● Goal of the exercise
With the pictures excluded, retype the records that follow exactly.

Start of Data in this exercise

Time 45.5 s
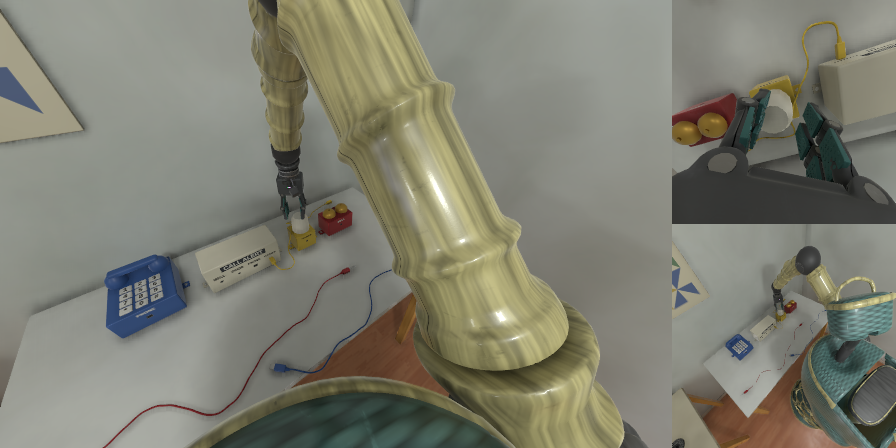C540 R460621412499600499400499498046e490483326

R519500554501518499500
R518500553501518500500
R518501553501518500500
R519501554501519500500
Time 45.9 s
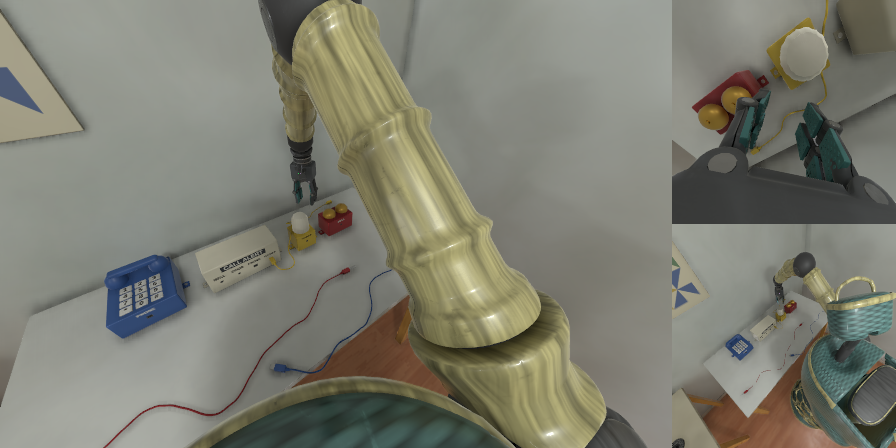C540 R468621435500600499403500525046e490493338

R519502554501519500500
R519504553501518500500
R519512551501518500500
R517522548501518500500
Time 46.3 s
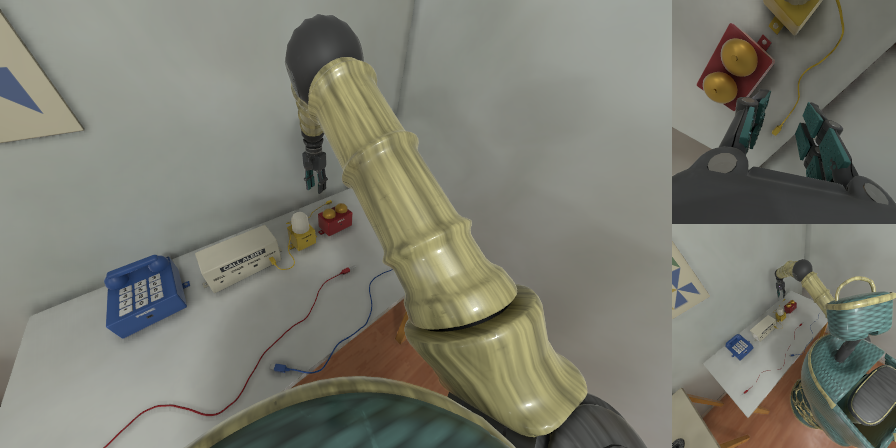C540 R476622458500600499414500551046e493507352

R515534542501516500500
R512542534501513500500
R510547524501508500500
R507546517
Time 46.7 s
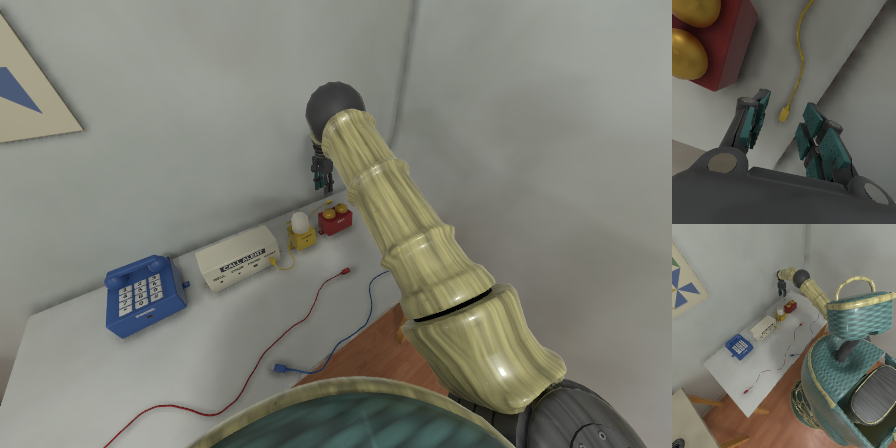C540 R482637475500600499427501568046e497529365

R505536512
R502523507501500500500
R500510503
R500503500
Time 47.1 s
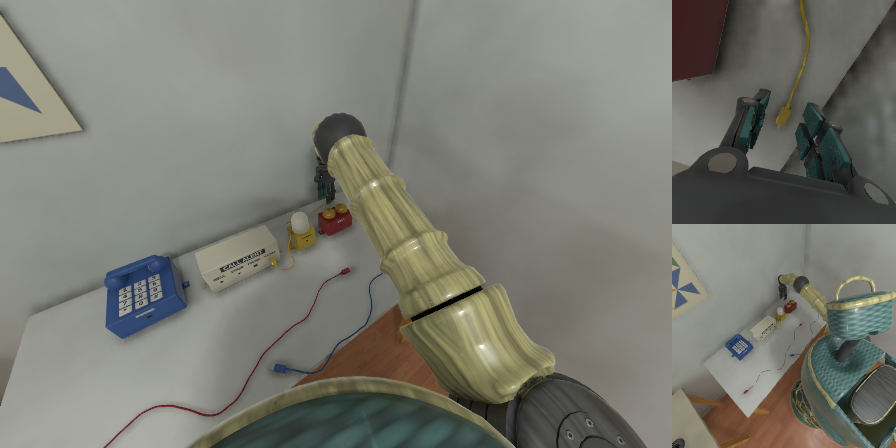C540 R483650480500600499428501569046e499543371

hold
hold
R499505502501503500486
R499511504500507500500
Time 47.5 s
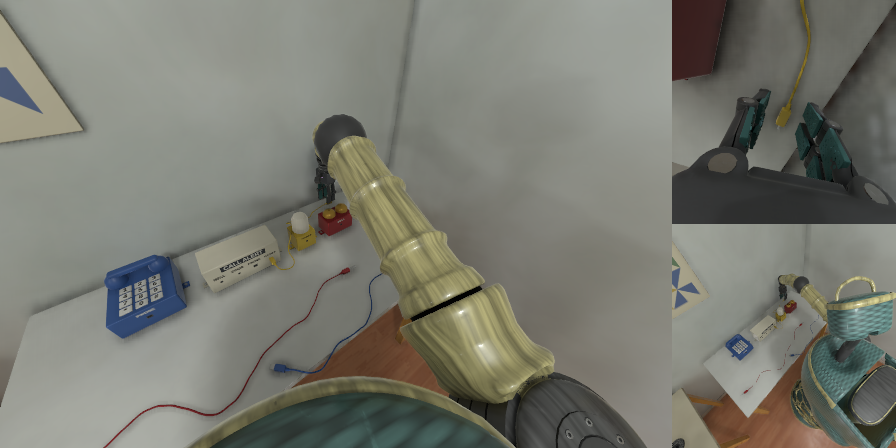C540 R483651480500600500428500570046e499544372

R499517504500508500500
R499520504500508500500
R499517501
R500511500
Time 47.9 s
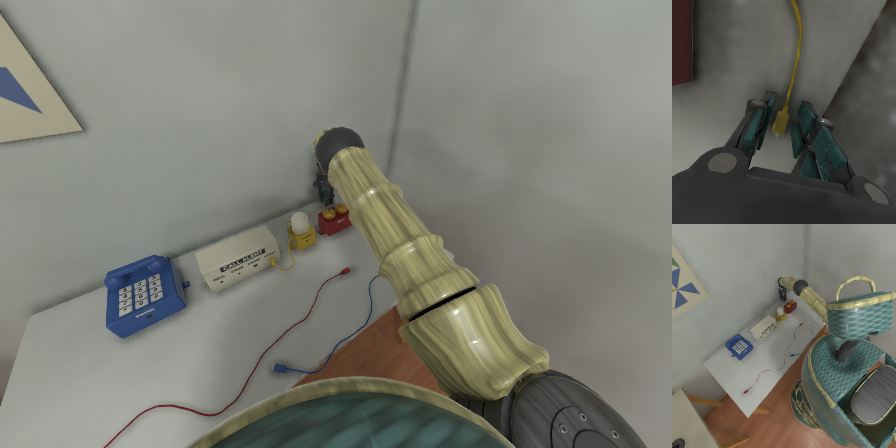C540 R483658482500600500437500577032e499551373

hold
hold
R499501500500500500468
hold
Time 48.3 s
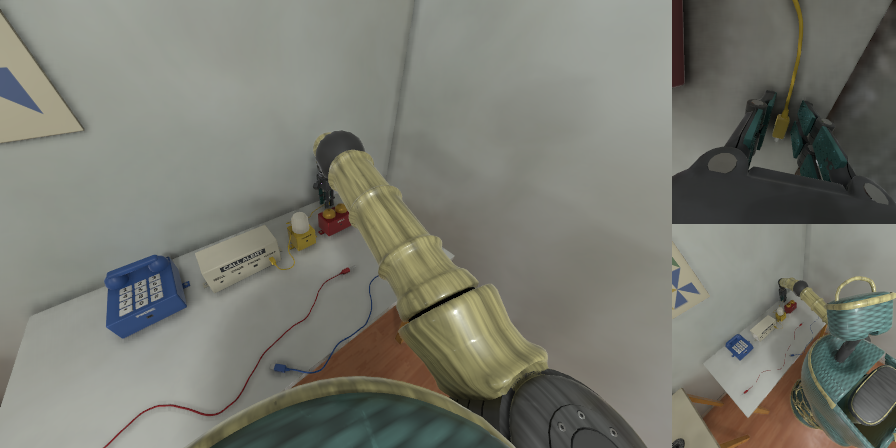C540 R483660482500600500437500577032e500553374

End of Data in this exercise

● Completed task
Time 45.5 s
C540 R460621412499600499400499498046e490483326

R519500554501518499500
R518500553501518500500
R518501553501518500500
R519501554501519500500
Time 45.9 s
C540 R468621435500600499403500525046e490493338

R519502554501519500500
R519504553501518500500
R519512551501518500500
R517522548501518500500
Time 46.3 s
C540 R476622458500600499414500551046e493507352

R515534542501516500500
R512542534501513500500
R510547524501508500500
R507546517
Time 46.7 s
C540 R482637475500600499427501568046e497529365

R505536512
R502523507501500500500
R500510503
R500503500
Time 47.1 s
C540 R483650480500600499428501569046e499543371

hold
hold
R499505502501503500486
R499511504500507500500
Time 47.5 s
C540 R483651480500600500428500570046e499544372

R499517504500508500500
R499520504500508500500
R499517501
R500511500
Time 47.9 s
C540 R483658482500600500437500577032e499551373

hold
hold
R499501500500500500468
hold
Time 48.3 s
C540 R483660482500600500437500577032e500553374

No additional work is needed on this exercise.